Configuring a Fortigate for UTM inspection of SSL/TLS encrypted channels (Fortigate ssl mitm)
Man in the middle
What you are actually doing is creating a CA on the Fortigate (a public/private key pair). This Fortigate housed CA will be a subordinate CA. Clients will trust the Fortigate housed CA by trusting the certificate chain (since they trust your root CA). You may have seen this sort of thing before.

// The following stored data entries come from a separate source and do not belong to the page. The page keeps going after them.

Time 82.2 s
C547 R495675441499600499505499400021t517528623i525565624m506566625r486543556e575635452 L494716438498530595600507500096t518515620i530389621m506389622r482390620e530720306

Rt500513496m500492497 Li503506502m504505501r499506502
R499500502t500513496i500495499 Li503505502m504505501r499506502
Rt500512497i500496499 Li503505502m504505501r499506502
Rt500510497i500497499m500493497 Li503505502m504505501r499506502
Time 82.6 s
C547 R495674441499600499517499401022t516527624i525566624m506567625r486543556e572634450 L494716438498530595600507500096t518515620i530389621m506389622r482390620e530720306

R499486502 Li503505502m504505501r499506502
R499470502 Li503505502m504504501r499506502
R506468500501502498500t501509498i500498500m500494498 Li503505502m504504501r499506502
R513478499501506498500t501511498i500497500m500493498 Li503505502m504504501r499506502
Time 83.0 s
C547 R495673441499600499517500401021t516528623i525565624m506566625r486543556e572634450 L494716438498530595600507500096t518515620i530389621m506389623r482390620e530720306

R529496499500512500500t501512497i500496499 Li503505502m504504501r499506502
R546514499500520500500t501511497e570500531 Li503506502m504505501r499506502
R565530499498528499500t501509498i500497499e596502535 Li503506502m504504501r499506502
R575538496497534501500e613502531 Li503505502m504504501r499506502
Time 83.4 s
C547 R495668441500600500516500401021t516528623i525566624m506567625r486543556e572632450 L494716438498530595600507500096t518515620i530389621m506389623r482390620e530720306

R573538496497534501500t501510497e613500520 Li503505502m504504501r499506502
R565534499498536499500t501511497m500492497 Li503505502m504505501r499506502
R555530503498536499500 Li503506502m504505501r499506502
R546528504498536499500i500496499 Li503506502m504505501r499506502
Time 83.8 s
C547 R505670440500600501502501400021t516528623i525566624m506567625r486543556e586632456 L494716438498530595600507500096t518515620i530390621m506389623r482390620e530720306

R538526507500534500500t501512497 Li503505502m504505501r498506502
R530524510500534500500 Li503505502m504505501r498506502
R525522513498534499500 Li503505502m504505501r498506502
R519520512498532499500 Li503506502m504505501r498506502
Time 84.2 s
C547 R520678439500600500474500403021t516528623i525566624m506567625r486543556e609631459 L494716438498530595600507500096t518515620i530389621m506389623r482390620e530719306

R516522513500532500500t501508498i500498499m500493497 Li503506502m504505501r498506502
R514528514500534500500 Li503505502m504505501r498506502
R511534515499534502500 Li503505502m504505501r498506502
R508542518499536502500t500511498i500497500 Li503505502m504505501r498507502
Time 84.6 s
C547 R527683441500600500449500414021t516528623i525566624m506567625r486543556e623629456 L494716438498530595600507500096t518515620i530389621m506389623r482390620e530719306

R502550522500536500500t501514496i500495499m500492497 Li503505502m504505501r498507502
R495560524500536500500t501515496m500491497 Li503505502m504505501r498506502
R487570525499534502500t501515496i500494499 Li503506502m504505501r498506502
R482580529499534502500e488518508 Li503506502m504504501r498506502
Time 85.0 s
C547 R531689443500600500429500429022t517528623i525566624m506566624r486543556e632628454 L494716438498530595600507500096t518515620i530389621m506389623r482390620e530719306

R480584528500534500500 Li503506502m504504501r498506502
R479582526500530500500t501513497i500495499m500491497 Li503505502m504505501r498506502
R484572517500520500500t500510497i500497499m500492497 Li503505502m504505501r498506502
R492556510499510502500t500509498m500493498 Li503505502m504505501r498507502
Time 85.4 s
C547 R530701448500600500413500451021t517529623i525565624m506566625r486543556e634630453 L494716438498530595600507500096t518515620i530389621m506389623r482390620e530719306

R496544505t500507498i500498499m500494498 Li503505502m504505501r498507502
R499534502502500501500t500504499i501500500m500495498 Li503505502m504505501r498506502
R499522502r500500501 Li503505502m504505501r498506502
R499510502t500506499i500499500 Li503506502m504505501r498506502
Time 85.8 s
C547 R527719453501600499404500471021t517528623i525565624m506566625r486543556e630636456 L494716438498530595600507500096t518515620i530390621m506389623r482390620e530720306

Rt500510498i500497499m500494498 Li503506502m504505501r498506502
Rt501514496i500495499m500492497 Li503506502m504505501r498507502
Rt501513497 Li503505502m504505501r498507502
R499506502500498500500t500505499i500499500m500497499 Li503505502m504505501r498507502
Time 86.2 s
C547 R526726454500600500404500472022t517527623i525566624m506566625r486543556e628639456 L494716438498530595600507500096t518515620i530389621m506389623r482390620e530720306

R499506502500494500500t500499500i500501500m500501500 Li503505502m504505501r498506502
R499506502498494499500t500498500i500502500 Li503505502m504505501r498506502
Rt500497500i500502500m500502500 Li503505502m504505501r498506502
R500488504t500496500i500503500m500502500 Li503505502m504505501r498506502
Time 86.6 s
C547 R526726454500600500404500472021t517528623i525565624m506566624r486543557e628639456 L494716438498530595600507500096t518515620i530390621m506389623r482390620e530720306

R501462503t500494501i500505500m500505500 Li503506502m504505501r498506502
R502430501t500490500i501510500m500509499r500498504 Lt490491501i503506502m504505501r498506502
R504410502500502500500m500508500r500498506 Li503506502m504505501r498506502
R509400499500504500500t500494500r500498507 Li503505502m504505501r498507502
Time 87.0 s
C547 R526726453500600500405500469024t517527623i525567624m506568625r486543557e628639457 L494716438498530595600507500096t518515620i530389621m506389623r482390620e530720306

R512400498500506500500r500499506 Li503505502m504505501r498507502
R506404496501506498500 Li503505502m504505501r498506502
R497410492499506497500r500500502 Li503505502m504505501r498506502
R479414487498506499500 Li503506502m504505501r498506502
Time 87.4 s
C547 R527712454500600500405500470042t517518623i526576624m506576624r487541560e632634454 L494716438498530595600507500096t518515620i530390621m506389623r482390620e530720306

I am awaiting word on how to properly assign a CRL to the subordinate CA cert when signing.
Create the Subordinate CA key pair (certificate and key):
1) Log on to your CA via the console.
2) Generate the subordinate CA private key:
openssl genrsa -des3 -out /root/ca/private/fortigate.key 4096 chmod 600 /root/ca/private/fortigate.key
Protect the fortigate.key. It is very important!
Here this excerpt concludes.